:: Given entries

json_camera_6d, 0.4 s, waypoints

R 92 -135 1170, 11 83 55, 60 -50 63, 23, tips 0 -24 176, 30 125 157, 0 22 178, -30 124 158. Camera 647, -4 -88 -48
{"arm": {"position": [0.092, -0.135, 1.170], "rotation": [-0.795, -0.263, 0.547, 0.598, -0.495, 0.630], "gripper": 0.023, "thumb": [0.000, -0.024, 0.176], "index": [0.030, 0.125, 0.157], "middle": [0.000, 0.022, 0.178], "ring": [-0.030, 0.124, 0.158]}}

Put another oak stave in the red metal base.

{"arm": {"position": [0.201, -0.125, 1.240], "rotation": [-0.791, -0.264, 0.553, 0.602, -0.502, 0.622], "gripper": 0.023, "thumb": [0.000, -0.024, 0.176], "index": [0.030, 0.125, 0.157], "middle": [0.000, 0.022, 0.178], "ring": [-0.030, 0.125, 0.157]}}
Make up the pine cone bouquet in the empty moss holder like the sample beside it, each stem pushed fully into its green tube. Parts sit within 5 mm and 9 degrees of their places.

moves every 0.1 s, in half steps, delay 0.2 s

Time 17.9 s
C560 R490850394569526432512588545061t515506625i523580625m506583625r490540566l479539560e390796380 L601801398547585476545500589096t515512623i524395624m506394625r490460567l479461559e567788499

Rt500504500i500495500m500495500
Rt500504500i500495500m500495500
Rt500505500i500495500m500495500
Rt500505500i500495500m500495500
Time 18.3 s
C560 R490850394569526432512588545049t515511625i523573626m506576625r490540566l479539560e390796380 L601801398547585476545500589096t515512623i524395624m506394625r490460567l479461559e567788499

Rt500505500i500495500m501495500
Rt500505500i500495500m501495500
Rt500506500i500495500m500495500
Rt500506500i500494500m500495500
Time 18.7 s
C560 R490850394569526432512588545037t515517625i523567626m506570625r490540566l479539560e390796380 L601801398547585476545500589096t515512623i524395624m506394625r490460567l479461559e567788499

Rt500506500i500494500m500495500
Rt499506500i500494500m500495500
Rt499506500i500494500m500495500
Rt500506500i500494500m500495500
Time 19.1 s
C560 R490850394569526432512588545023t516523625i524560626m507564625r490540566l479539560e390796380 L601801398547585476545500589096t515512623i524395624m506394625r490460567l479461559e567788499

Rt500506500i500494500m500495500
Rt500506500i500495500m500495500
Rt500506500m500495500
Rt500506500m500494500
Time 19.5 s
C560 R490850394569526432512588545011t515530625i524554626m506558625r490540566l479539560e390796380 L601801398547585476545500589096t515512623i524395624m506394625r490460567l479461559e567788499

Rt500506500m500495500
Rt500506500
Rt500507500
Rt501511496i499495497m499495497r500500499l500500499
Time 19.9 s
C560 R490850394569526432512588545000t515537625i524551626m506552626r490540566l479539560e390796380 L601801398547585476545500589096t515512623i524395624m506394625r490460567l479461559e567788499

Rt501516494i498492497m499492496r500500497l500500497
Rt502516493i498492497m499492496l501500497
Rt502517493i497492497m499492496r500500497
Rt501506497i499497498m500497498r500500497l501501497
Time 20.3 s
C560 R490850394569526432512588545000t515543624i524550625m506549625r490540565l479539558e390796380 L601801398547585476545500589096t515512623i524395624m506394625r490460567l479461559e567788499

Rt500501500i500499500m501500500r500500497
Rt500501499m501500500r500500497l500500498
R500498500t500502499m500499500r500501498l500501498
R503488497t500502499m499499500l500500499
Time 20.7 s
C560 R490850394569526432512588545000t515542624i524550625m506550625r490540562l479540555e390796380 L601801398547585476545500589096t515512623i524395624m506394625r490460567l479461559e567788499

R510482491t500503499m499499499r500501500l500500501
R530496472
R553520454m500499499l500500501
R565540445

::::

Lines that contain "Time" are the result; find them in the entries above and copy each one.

Time 17.9 s
Time 18.3 s
Time 18.7 s
Time 19.1 s
Time 19.5 s
Time 19.9 s
Time 20.3 s
Time 20.7 s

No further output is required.